Keseimbangan realita ini membangkitkan pertanyaan krusial: apakah inklusi digital di pelosok negeri ini merupakan harapan yang diperjuangkan secara konkret, atau sekadar ilusi politik usaha?

Salah satu akar persoalan utama keterlambatan digitalisasi di daerah terpencil adalah ketimpangan infrastruktur dan investasi yang timpang antara wilayah perkotaan dan pedesaan. Pembangunan jaringan internet dan fasilitas pendukungnya masih sangat berpusat di kota-kota besar, sementara daerah seperti Mamasa, Pasangkayu, dan sebagian wilayah Mamuju di Sulawesi Barat baru menikmati sinyal internet secara terbatas—itu pun sering kali bergantung pada proyek bantuan, bukan sistem yang berkelanjutan. Ketika kebijakan digital nasional tidak memperhitungkan kondisi geografis, tingkat literasi digital lokal, serta kesiapan sumber daya manusia, maka program-program tersebut mudah gagal mencapai tujuan inklusifnya.
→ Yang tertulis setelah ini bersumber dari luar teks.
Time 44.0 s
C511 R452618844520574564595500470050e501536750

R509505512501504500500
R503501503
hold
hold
Selain itu, literasi digital juga menjadi tantangan besar. Di banyak desa terpencil, perangkat sudah tersedia, sinyal sudah masuk, tapi pemanfaatannya belum optimal. Banyak masyarakat belum memahami bagaimana memanfaatkan teknologi untuk kegiatan ekonomi, pendidikan, atau layanan publik. Ini mempertegas bahwa digitalisasi tidak hanya soal jaringan, tapi juga soal pemberdayaan manusia. Tanpa pelatihan, pendampingan, dan pendekatan yang sesuai konteks lokal, inklusi digital hanya akan jadi istilah kosong.
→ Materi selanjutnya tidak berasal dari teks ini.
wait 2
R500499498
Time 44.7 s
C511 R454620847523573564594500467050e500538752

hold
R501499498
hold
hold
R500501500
Untuk mewujudkan inklusi digital yang benar-benar merata, pemerintah pusat dan daerah perlu mengubah pendekatan dari sekadar pembangunan infrastruktur fisik menjadi pembangunan ekosistem digital yang berkelanjutan. Pertama, penguatan kolaborasi lintas sektor sangat penting. Pemerintah daerah harus didukung oleh kementerian terkait, penyedia layanan internet, dan juga organisasi masyarakat sipil untuk memastikan akses internet tidak hanya dibangun, tapi juga dijaga kualitas dan kontinuitasnya. Pemanfaatan teknologi alternatif seperti satelit Starlink di Mamasa bisa dijadikan model awal, tapi tidak boleh berhenti di sana.
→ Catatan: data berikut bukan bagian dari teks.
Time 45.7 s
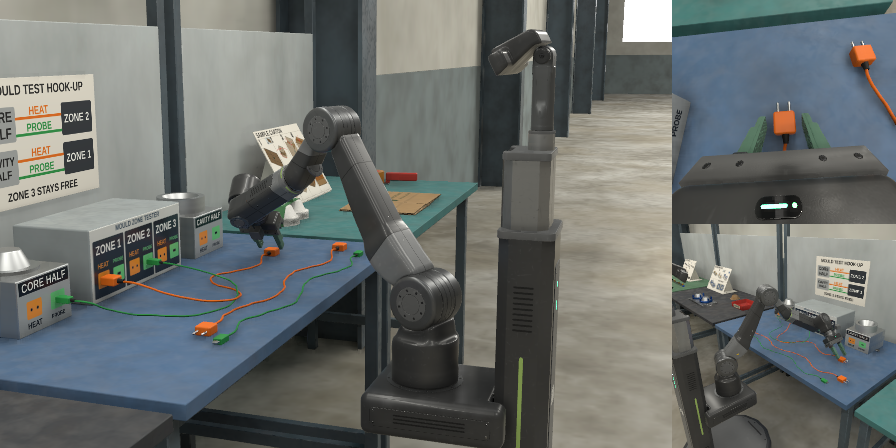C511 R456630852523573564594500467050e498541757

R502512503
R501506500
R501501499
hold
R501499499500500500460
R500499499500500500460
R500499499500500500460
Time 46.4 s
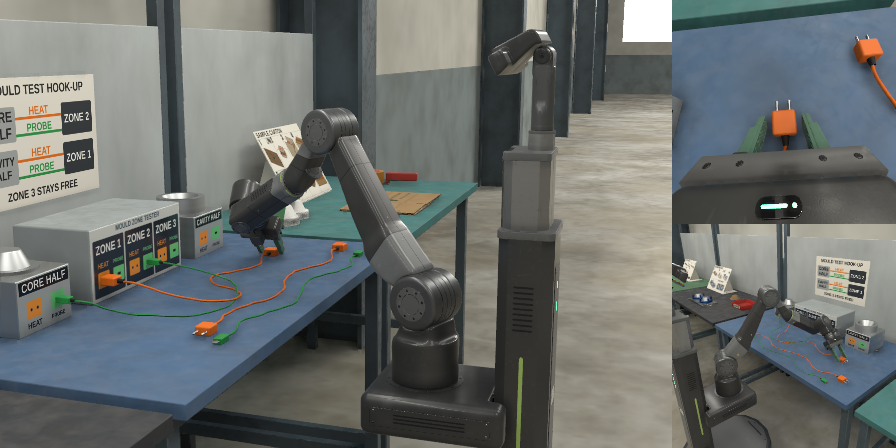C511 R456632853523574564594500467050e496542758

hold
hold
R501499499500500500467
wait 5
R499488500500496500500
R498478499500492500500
Kedua, program literasi digital harus diarusutamakan, khususnya di sekolah, pusat komunitas, dan kantor desa. Pelatihan harus disesuaikan dengan konteks lokal—bukan hanya tentang cara menggunakan perangkat, tapi juga bagaimana teknologi bisa dimanfaatkan untuk pertanian, UMKM, pendidikan jarak jauh, dan pelayanan publik. Ketiga, penganggaran berbasis kesenjangan digital harus diadopsi dalam perencanaan pembangunan daerah. Artinya, alokasi anggaran digitalisasi harus lebih besar untuk daerah-daerah dengan skor indeks digital yang rendah.

Terakhir, penting bagi pemerintah untuk secara rutin melibatkan masyarakat lokal dalam perencanaan dan evaluasi program digitalisasi. Tanpa partisipasi dari mereka yang mengalami langsung kesenjangan digital, kebijakan akan tetap bersifat top-down dan berisiko gagal memenuhi kebutuhan riil di lapangan.

Digitalisasi bukan sekadar tren teknologi yang datang dan pergi, melainkan fondasi masa depan pembangunan bangsa. Namun, fondasi itu hanya akan kokoh jika semua lapisan masyarakat, termasuk mereka yang berada di daerah terpencil, turut merasakan manfaatnya. Jika tidak, janji inklusi digital akan menjadi ilusi yang memperlebar jurang kesenjangan sosial dan ekonomi. Saatnya pemerintah, swasta, dan masyarakat bersama-sama menggerakkan langkah konkret agar tidak ada satu daerah pun yang tertinggal. Karena sejatinya, kemajuan digital harus menjadi jembatan, bukan tembok pemisah.